To reduce the risk the lightness of the side wall is too light compared to the lightness of the neck (which may lead to the container body being aesthetically unacceptable due to the lightness contrast between side wall and neck), the difference between the L* of the side wall and preform is suitably less than a predetermined level as determined by Applicant. The difference is suitably less than 12, suitably less than 10, preferably less than 9, especially 8 or less.

The L* of the side wall of the container body may be at least 90 or at least 92. The L* may be less than 98, less than 96 or less than 94. The L* may be in the range 90 to 95.

The L* of the neck portion may be at least 83, preferably at least 84, more preferably at least 85. The L* of the neck portion may be less than 90 or 88. The L* of the neck portion may be in the range 83-89 or 83-87.

A first ratio defined as the L* of the side wall of the container body divided by the L* of the neck portion may be at least 1 .03 or at least 1 .05; it may be less than 1 .15 or less than 1 .10.

The difference between the b* of the side wall of the container body and the neck portion of the container body may be greater than 1 .0. It may be less than 3.0.

The difference between the b* of the side wall of the container body and the neck portion of the container body may be less than 1 .0. Said container body preferably has a light transmission (LT%) at 550nm as described in Test 3 of less than 1 .0%, preferably less than 0.5%, more preferably less than 0.2%.

Said neck portion is suitably a portion of the container body which includes said polyester (eg PET) which is substantially, preferably entirely, unstretched (eg in a blow molding process) and/or is suitably substantially identical to the neck portion in a preform from which the container body is blown.

Said neck portion preferably extends from an open end of the container body, suitably inwards. It may extend a distance of at least 1 cm or at least 1 ,5cm.

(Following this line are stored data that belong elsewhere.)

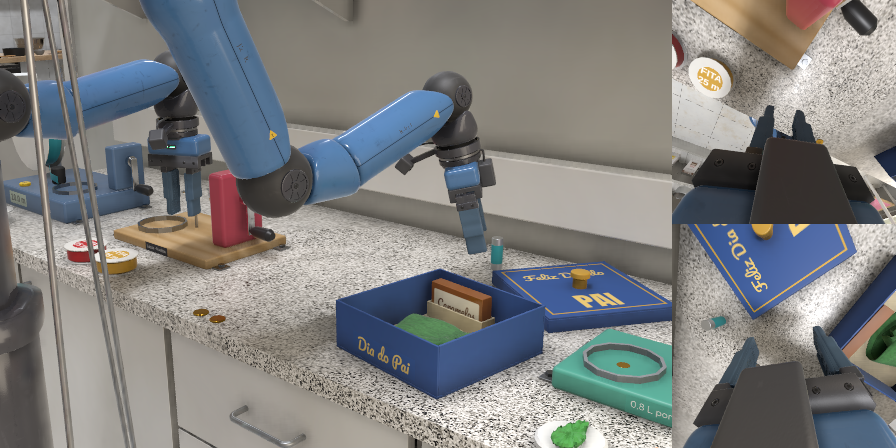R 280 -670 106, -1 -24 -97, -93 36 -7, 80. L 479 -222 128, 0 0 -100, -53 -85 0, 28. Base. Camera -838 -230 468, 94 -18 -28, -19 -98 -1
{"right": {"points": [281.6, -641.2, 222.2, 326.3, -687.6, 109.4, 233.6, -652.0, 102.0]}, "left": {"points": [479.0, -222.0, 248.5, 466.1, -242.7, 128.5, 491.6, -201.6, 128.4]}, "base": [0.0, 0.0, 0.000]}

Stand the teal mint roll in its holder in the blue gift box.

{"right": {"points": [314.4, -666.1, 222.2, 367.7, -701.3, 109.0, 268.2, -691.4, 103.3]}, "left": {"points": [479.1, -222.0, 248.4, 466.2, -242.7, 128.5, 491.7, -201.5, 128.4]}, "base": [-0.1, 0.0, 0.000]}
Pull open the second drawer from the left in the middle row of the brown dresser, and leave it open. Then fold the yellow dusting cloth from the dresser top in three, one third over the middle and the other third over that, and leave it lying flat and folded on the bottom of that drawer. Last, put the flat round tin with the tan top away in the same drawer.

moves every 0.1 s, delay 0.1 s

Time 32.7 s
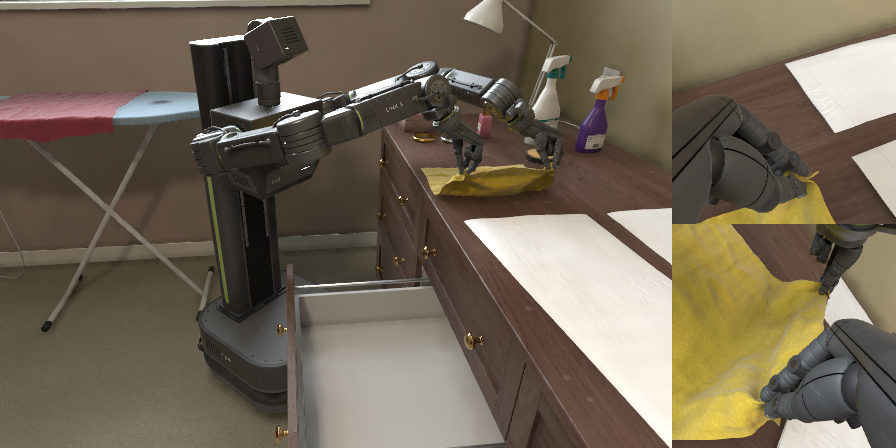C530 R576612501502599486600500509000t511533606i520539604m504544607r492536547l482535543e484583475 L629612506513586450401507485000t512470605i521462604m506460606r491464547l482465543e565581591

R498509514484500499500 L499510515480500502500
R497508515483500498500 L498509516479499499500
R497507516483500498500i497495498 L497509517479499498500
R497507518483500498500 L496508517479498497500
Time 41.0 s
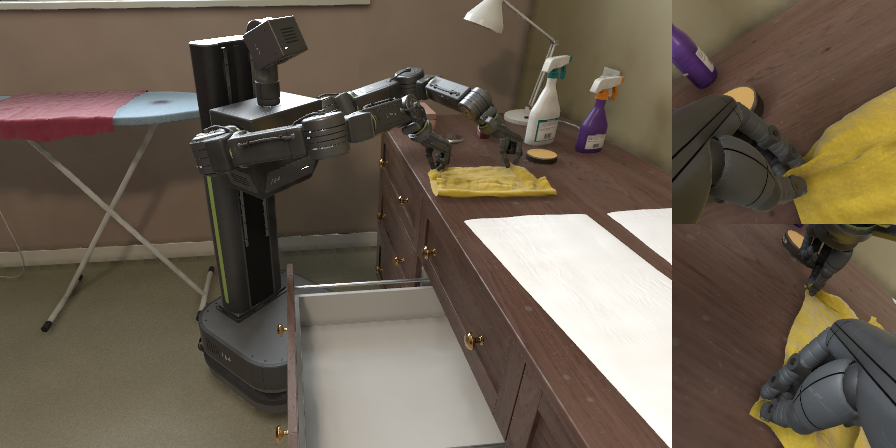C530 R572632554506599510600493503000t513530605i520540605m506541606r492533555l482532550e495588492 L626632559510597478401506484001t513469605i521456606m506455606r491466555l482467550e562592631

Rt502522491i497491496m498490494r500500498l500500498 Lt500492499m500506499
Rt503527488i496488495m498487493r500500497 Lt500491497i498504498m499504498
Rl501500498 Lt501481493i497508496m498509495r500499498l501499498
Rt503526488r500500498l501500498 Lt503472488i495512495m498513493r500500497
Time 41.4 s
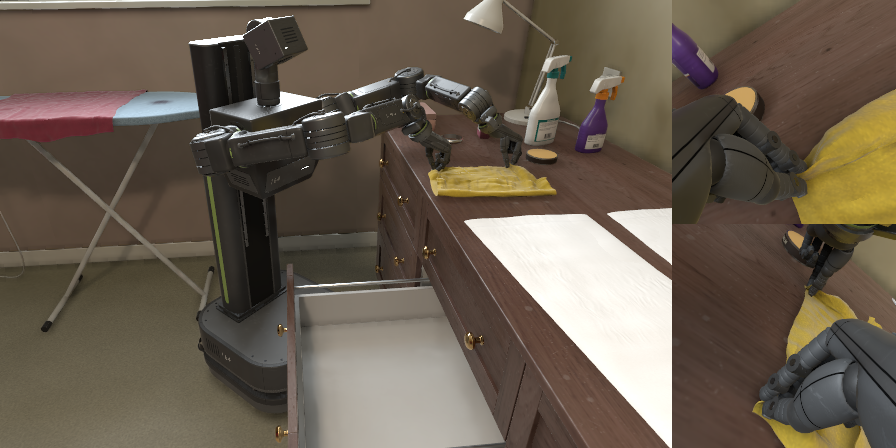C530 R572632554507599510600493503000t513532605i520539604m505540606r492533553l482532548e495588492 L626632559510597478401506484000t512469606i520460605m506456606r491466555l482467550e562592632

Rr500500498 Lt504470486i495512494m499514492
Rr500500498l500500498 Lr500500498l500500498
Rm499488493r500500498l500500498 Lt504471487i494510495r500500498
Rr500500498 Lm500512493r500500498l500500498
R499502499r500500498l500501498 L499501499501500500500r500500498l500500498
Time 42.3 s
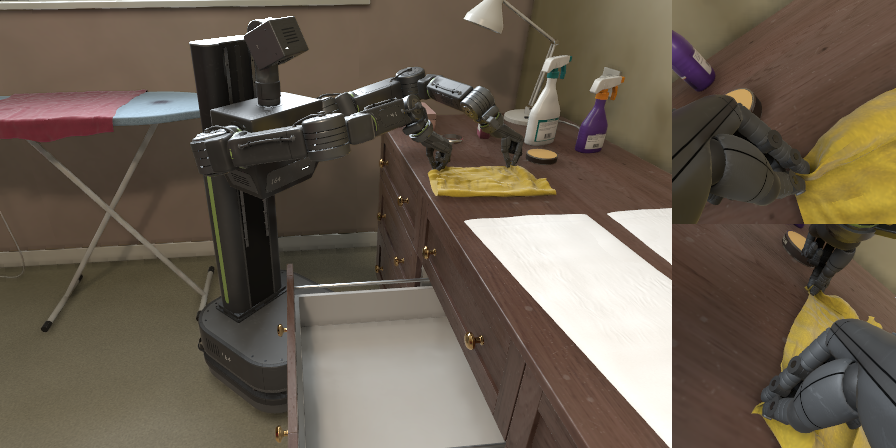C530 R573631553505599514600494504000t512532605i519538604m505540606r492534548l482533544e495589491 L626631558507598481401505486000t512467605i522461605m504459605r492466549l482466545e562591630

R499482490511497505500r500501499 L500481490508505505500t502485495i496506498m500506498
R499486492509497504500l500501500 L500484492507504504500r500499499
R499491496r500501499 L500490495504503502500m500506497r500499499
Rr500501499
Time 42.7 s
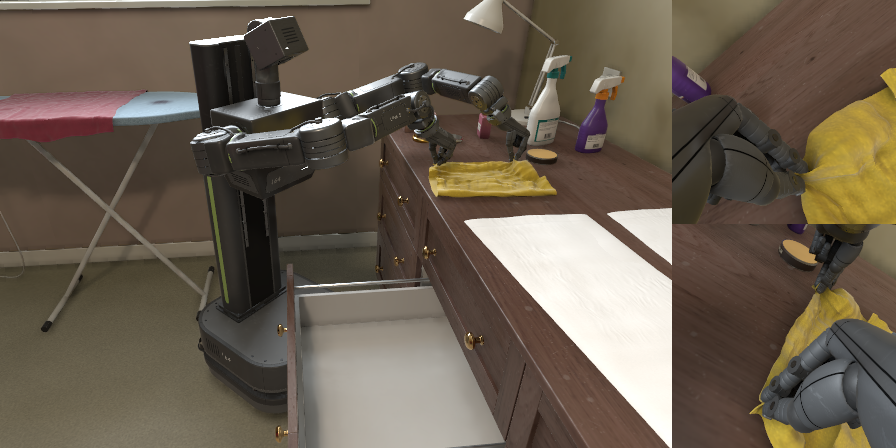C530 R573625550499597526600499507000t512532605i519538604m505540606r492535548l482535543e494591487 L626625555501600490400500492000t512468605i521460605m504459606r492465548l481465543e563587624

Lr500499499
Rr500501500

A second ratio, defined as the total length of the container body (suitably measured from the base to the neck portion) divided by the length of the neck portion may be at least 5 or at least 10.

Said neck portion preferably includes grooves, for example, screw-threads for releasably engaging a closure.

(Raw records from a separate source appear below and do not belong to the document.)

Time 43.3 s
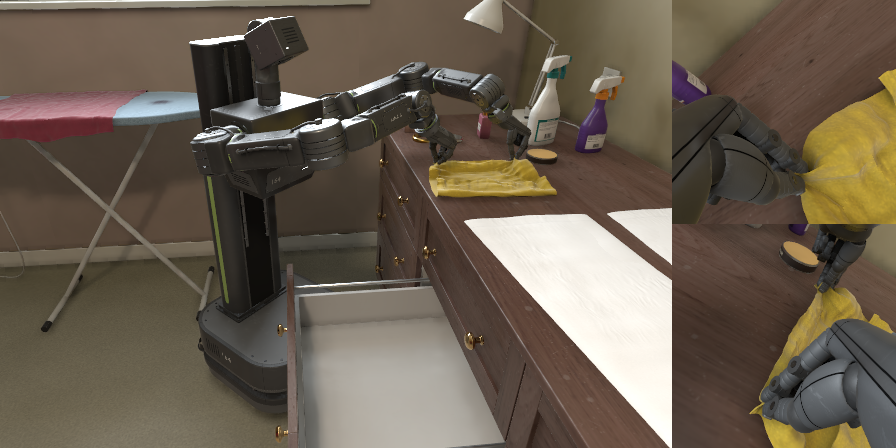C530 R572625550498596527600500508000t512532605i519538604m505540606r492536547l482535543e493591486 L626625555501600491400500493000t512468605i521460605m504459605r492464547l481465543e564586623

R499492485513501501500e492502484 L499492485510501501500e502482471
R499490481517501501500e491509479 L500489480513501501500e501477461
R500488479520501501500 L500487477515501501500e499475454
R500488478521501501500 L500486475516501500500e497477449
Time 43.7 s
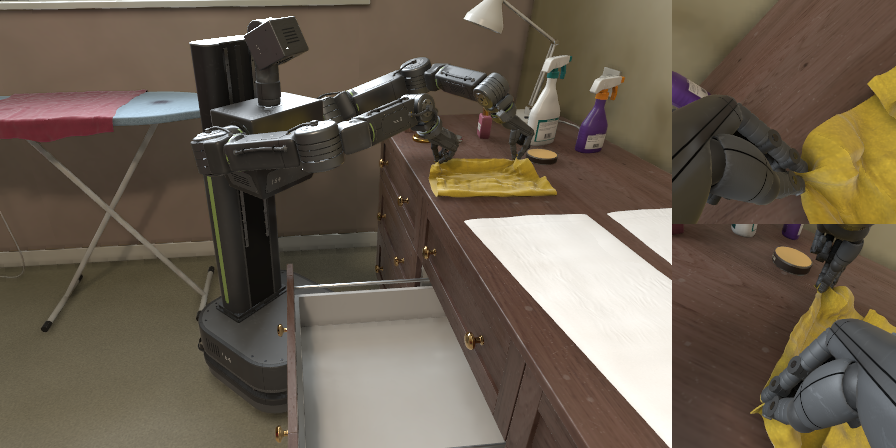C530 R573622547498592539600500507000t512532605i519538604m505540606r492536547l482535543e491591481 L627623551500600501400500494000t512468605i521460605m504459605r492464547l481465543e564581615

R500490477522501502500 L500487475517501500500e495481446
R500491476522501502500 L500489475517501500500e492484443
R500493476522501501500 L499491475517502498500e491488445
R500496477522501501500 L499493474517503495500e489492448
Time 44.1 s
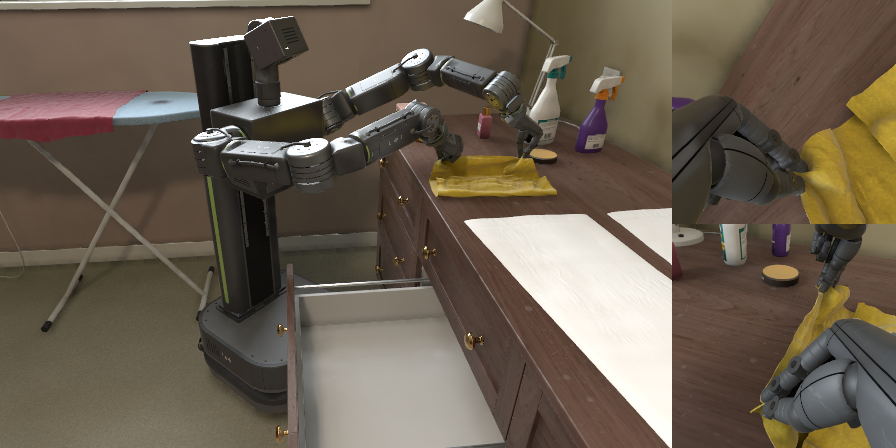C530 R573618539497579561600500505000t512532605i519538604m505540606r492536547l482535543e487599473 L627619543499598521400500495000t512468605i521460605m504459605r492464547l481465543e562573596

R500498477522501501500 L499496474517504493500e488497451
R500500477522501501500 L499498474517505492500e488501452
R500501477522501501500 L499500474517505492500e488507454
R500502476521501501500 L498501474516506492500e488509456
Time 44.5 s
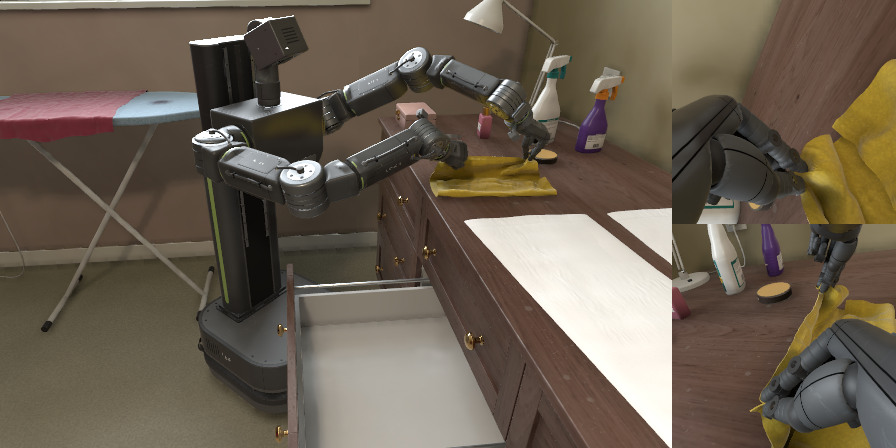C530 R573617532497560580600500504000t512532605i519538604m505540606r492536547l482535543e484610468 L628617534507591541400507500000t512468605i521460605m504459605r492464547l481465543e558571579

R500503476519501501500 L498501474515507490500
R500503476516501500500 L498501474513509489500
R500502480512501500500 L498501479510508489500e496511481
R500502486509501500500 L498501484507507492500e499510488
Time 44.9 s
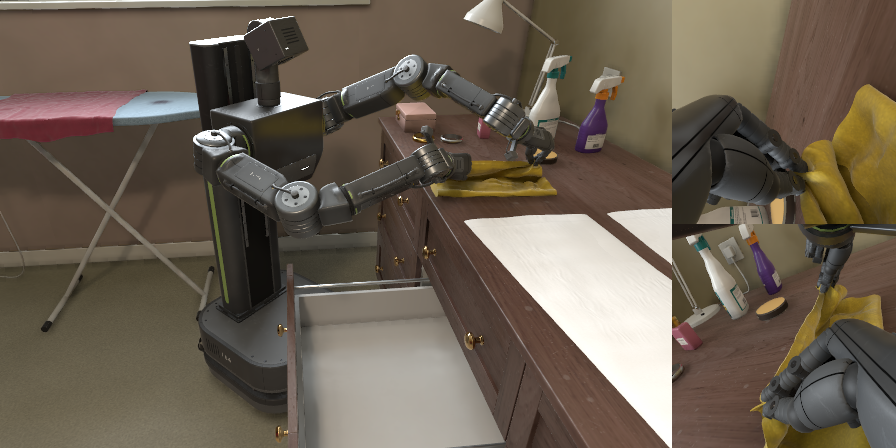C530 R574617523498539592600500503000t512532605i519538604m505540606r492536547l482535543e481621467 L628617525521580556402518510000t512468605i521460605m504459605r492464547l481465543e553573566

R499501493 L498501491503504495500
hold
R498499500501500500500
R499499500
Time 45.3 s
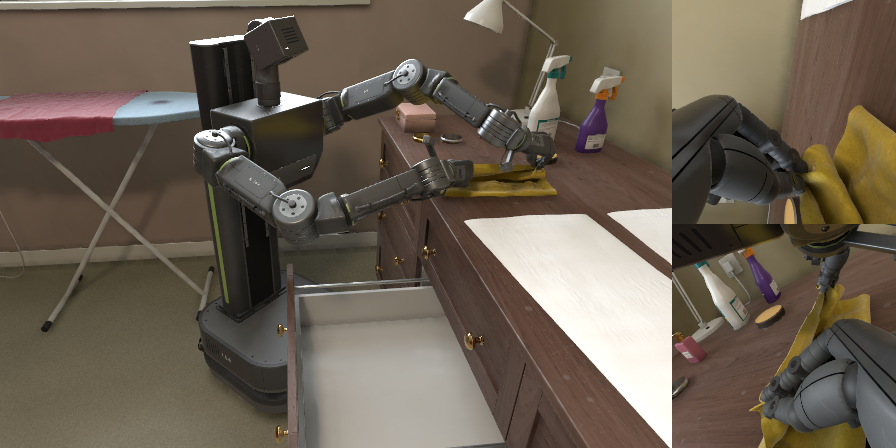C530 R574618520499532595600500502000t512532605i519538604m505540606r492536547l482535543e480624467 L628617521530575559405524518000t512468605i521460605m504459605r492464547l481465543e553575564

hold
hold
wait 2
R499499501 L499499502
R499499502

Said container body may have volume in the range 0.1 to 5 litres or in the range 0.2 to 1 .5 litres.

Said container body may comprise virgin polyester or recycled polyester, for example PET.

Said container body is preferably part of a beverage container. It may have a volume of no more than 5 litres, for example no more than 2 litres or no more than 1 litre.

Said container body for example a sidewall thereof, may have a thickness of at least 100 microns or at least 200 microns. The thickness may be less than 500 microns or less than 400 microns or less than 398 microns. The thickness may be in the range 102 to 398 microns and may comprise PET.

The neck of said container body may have a maximum internal diameter of at least 10mm or at least 15mm. The maximum internal diameter may be less than 70mm. The maximum internal diameter may be in the range 11 to 40mm. The footprint of the bottle (when stood on its base) may have an area in the range 1000 to 10000 mm³. The ratio defined as the maximum internal diameter of the neck divided by the area of the footprint of the bottle may be in the range 0.001 to 0.04.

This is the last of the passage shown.